The Museum of Science and Nature
At least, we reach today's second main event: 国立科学博物館, the National Museum of Science and Nature. Or the National Science Museum, as it appears to be literally named.
And, because this will be a long entry with tons of photos, I'm going to make it a standalone post, so y'know... move along, nothing to see here.
I was all museumed-out by the time I'd reviewed the main history and biology sections, and chose to skip the remaining three floors. Wearily, I pottered away to seek out somewhere to sit down, then a coffee shop, and eventually began the journey back to my hotel.
I ate at Yoshinoya. I ended up eating in this chain a few times.
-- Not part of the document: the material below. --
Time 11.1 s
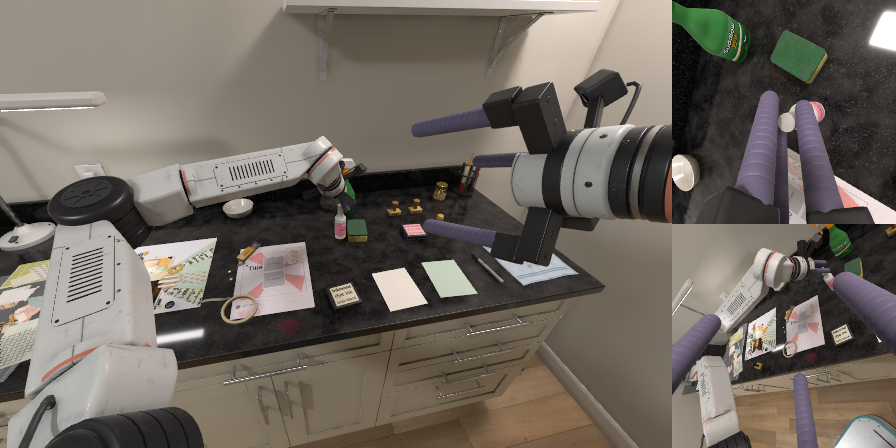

Partly because, let's be honest, eating at chains is just simpler than trying independent places all the time, and when I'm knackered after travelling "simple" looks way more enticing than "probably deeply authentic, good for the local economy and potentially spiritually enriching, but also probably smoky with indecipherable handwritten menus and possibly flat-out won't serve me because the staff are scared of speaking to foreigners".
I also like the fact that I know I can easily obtain a simple, healthy meal with vegetables in it here at a very reasonable price. It's not the most delicious food in the world, but it's good enough.
I love this poster, which I spotted at the station. I was gutted to realise it is an advert for a phone company. Don't worry, though, it has already inspired me with a horror scenario.